Malecki went to county land-use officials and County Councilman Bert Rice, who represents his district. They got in touch with Maryland Save Our Streams, which has recruited several local civic associations for a cleanup of the worst section of the stream tomorrow.

Officials at Save Our Streams expect 80 to 100 people to pull the trash from a section of stream from Reece Road to Malecki's farm at Jacobs Road and Pioneer Drive.

Community effort

Among the sponsors of the event are the Schultz Farm community, Seven Oaks Community Association and People on the Move, a neighborhood organization based in Orchard at Severn.

The county will provide bins for trash and bulk items that come out of the stream, and "No Dumping" signs that children can stencil on bridges and culverts over the half-mile stretch.

Severn Run rises in The Provinces and flows through Warfield, Orchard at Severn, Still Meadows and Malecki's farm on its way to the Severn River.

County officials said they hope the cleanup will make a lasting impression on residents and local apartment managers.

"Once the stream is cleaned up, the hard part is keeping it clean.

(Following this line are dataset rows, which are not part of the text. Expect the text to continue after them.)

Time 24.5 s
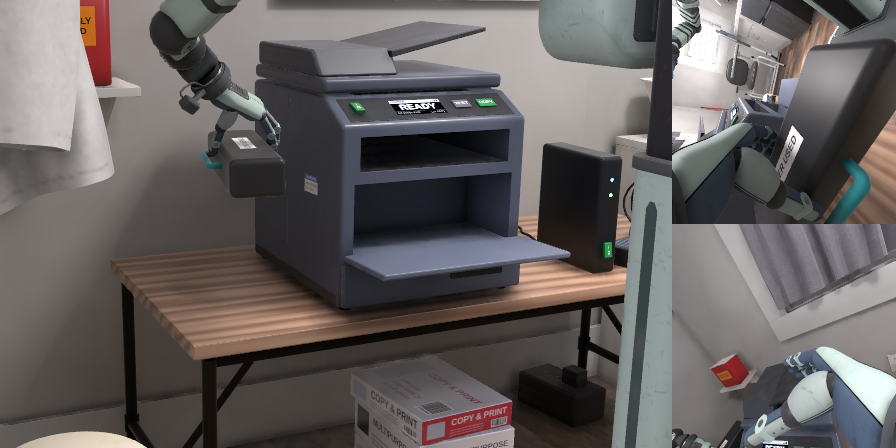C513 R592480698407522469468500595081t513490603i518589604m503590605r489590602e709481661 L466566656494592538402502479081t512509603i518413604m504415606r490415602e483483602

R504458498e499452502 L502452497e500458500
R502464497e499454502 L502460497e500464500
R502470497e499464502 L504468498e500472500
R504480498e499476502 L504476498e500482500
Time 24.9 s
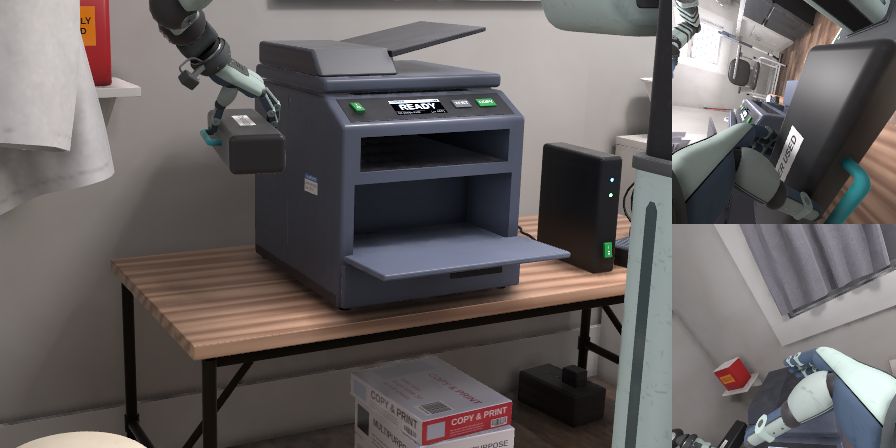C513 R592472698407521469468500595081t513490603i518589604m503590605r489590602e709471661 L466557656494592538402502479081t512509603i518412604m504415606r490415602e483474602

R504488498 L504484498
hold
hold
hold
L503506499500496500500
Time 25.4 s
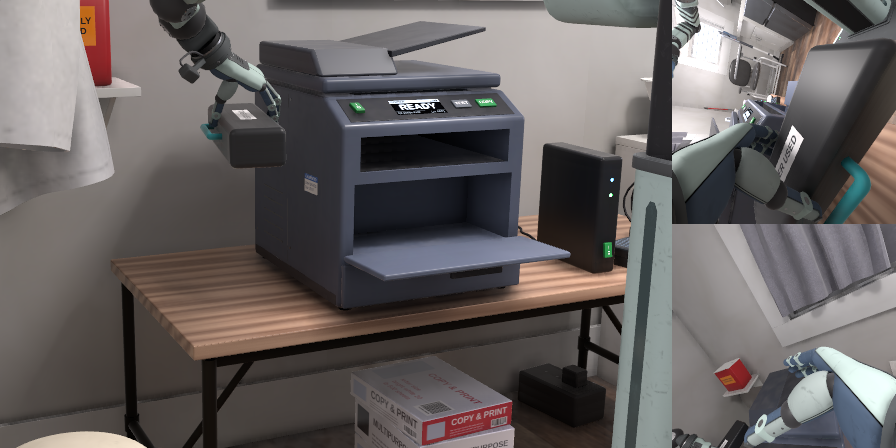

And that is incumbent upon everybody," Rice said.

As well as cleaning up trash, volunteers demonstrate to people why they shouldn't put it in streams in the first place, said Kim Lane, deputy director of Save Our Streams.

"If the county just sent workers in and cleaned it up, the problem would probably continue and probably get worse over time," she said.

Even though Anne Arundel County picks up bulk trash along its routes free, many people do not take advantage of the service, Lane said.

"Streams are common resting places for large bulk items," she said. "It's common everywhere we do cleanups."


Furniture and appliances can cause streams to change their course and block passages for fish swimming upstream to spawn.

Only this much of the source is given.